Сию же минуту жизнь ее обрела цель, и отныне она развивает необычайно бурную деятельность. Первым делом идет к багетчику, заказывает для моего рисунка раму со стеклом, а после вешает на стену в гостиной, направляет на него лампу. Сам я очень доволен и лишь много позже осознай, что дал себя поймать в сети ее восхищения. Когда я прихожу из школы, на чайном столике меня неизменно ждут бумага и карандаши, она с улыбкой спрашивает, что произошло за день, и я наивно рассказываю про сливы у губернского прокурора.

— Какой они были величины? — допытывается она. — Какого цвета? Нарисуй для меня.

Я рисую. Раскрашиваю. А она ловко мною руководит:

— Ты знаешь, я совершенно забыла, как выглядит губернский прокурор. Кажется, он маленький и толстый?

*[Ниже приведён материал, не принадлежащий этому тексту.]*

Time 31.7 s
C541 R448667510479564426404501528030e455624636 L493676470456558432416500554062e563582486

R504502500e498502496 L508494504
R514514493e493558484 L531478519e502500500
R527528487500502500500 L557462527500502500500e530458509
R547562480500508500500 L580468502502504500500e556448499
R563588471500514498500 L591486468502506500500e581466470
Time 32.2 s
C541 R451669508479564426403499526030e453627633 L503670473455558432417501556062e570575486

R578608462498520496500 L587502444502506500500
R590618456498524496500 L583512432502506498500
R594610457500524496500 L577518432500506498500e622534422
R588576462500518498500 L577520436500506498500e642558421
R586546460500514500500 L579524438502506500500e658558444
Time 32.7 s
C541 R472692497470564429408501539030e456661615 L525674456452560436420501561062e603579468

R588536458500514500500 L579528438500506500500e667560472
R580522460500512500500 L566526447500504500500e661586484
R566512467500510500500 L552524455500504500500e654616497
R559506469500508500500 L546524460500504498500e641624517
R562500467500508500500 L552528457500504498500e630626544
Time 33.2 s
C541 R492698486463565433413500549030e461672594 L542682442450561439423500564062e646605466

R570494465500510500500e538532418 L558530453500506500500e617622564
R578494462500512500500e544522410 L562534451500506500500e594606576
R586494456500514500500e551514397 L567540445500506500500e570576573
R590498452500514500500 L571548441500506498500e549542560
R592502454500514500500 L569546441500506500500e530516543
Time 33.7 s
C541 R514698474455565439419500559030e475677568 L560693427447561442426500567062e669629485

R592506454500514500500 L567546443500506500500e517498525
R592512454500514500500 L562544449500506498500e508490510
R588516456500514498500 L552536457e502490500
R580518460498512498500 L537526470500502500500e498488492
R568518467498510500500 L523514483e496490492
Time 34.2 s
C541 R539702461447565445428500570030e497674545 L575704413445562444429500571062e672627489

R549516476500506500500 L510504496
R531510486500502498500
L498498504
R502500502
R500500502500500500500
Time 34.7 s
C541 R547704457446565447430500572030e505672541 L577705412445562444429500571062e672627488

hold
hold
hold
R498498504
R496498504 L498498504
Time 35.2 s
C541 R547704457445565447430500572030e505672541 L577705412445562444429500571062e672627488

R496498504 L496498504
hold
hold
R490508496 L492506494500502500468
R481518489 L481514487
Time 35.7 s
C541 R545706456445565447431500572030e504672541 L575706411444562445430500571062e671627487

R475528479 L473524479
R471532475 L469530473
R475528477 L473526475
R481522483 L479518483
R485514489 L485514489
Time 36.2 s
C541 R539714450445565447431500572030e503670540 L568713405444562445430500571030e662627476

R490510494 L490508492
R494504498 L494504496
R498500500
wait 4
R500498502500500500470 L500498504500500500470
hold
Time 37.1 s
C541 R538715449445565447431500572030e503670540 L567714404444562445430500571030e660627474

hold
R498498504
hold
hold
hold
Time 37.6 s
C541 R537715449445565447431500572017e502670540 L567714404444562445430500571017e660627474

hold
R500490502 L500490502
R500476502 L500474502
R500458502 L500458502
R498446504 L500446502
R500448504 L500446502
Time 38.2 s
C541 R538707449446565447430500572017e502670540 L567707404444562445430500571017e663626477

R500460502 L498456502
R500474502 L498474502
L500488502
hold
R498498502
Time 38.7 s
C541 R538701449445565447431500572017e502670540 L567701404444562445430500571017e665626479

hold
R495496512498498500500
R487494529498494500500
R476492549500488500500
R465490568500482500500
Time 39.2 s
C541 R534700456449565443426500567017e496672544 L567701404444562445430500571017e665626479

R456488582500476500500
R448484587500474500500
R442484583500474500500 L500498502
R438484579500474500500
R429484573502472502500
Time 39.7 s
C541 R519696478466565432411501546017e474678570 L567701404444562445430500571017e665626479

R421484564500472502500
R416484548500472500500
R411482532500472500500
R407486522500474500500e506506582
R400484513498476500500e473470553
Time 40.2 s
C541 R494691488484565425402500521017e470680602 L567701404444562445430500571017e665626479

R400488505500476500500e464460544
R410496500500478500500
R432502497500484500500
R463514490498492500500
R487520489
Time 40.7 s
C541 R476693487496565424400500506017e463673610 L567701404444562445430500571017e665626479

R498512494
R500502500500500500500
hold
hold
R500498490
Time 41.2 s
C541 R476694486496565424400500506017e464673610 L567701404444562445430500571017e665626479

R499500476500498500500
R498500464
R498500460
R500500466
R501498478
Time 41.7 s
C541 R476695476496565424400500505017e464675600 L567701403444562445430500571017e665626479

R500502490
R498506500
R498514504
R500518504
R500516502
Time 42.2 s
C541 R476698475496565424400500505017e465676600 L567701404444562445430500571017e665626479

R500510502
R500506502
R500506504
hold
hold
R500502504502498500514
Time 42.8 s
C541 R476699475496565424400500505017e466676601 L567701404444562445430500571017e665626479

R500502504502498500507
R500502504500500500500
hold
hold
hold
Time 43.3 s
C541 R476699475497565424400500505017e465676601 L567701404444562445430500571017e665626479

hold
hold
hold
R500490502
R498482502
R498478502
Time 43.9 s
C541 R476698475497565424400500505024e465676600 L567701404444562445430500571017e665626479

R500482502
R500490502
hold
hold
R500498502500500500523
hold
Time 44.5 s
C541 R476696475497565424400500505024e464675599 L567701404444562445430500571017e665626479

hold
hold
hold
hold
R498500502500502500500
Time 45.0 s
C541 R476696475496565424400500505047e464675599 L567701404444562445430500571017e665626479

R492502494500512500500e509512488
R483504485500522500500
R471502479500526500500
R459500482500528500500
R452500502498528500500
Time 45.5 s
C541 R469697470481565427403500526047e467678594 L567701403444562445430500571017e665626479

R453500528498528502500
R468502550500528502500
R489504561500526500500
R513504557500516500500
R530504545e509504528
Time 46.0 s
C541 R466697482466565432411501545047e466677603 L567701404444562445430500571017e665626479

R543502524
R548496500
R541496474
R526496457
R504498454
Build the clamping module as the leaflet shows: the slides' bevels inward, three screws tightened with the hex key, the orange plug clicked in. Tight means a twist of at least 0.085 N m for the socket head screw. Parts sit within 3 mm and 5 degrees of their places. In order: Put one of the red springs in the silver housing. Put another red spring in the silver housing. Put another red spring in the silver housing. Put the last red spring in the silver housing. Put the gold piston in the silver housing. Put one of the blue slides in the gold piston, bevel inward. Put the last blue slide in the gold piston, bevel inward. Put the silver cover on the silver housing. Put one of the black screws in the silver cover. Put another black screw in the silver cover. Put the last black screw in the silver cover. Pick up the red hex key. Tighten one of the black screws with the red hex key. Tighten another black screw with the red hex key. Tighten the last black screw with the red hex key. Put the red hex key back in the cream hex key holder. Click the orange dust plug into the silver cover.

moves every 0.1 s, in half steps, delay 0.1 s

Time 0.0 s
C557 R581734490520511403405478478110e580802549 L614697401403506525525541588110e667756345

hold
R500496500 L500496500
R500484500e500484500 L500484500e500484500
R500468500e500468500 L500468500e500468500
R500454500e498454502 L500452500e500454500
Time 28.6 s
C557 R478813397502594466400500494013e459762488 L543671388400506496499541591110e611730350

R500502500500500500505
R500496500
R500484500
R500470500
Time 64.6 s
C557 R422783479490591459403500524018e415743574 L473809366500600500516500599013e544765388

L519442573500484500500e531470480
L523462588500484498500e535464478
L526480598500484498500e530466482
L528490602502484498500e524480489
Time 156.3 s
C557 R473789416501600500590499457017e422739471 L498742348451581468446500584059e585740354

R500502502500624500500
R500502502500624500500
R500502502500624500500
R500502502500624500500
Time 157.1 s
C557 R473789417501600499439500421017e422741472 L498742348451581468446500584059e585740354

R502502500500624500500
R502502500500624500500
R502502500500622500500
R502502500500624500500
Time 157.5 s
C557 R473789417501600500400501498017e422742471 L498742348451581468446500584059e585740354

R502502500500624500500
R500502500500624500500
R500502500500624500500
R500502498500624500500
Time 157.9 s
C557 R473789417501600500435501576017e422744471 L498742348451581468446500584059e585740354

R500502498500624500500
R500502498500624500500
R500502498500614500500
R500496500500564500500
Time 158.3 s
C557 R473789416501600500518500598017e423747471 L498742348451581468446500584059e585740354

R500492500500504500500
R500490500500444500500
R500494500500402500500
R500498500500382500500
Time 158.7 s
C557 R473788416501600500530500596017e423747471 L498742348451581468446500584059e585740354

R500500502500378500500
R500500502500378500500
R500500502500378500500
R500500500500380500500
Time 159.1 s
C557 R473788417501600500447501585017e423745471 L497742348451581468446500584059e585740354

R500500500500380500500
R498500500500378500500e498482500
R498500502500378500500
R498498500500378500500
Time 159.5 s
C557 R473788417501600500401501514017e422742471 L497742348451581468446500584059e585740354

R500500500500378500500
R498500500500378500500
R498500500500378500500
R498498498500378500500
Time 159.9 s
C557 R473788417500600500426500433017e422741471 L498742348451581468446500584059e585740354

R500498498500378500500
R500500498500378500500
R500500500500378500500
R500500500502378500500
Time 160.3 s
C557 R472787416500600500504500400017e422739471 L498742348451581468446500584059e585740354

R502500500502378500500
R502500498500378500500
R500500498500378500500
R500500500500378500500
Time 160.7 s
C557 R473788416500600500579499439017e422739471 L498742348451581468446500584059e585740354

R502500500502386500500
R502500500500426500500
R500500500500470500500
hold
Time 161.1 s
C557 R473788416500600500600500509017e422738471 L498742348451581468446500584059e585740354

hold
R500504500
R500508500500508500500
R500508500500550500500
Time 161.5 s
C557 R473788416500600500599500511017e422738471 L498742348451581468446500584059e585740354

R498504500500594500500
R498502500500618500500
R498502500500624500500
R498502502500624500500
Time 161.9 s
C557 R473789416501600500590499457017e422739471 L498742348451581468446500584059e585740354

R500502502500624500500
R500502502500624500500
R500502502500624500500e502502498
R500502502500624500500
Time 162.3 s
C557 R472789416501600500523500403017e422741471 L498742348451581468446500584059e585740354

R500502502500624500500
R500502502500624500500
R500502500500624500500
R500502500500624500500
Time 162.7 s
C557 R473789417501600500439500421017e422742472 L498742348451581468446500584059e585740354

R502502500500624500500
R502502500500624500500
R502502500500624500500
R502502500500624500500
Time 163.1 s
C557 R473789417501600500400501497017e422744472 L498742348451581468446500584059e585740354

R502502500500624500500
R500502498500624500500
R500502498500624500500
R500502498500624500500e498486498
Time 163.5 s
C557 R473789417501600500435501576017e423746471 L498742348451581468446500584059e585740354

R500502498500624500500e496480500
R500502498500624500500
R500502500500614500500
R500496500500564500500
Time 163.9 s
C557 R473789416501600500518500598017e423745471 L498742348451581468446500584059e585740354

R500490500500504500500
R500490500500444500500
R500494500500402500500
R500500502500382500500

Вот уж ничего подобного. Я рисую его длинным, худым, очкастым, с густой шевелюрой. Он стоит за сливовым деревом, пристально глядит на меня, чтобы я ничего не украл. Стоит в багряных отблесках осеннего света, держа на ладони сливу. Слива сияет и растет от рисунка к рисунку, ведь скоро зима, и в памяти все плоды увеличиваются в размерах. Я рисую голубей на Главной улице — плотную массу сизо-фиолетовых бугорков, облитых утренним солнцем, рисую себя и маму на прогулке. Мамины юбки — словно зеленые и синие паруса вокруг ребенка, захлестывают его, как волны, порой только мое лицо и выглядывает из складок ткани, и то не целиком, одни глаза. Да, тканей на моих рисунках полным-полно, потому что их вправду полным-полно, когда она, сидя у швейного столика, подшивает бархатное или шелковое платье и просит нарисовать ее лицо, ее фигуру. Ткань колышется волнами, живет, так весело и приятно прослеживать причудливую игру линий. Мы безудержно восхищаемся друг другом, мы суть отражение и реальность.

— Ты прекрасно рисуешь, Виктор.

— Ты — прекрасная натура, мама.

Я иллюстрирую приключения Одиссея на море, а поскольку видел море только в книгах, привлекаю на помощь ткани, беру в магазине рулон и расстилаю на полу поверх книг и коробок, чтоб было похоже на волны, и, если ткань красная, море у меня тоже красное. Высокие валы, маленькая лодка — черная борода Сиднера, его очки. Одиссей встречает Навсикаю. Сотни воздушных шариков в небе, и солнце — всего лишь один из них. Камни на берегу. Настоящие камни, я собираю их на дорогах, и в конце концов у меня в комнате образуется изрядная коллекция. Циклоп в тот миг, когда ему в глаз вонзается деревянный кол. Телемах и Афина Паллада. Мама помогает, выстраивает композиции для моих натюрмортов и декораций, наполняя тем свои одинокие дни, взор ее устремлен к моему будущему.

И она спешит.

В один прекрасный день она показывает мне сшитый собственными руками халат, длинный, белый, такие носят художники, но меня он делает похожим на врача-лилипута.

— В таком халате принц Евгений[92] пишет свои картины.

Я обзавожусь мольбертом и масляными красками, заочно осваиваю практический курс живописи в Хермодсе[93], где для начала предлагается рисовать еловые шишки и лодки, так сказать, анфас. Мне нравится писать маленькие плоскодонки с кругами на воде возле носа. И птиц — то вылетающих из гнезд, то ныряющих. Мама аккуратно отсылает в Мальмё конверты с моими этюдами, которые возвращаются к нам с удивленными пометками учителя, наверняка она писала ему письма и рассказывала обо мне, со всеми подробностями.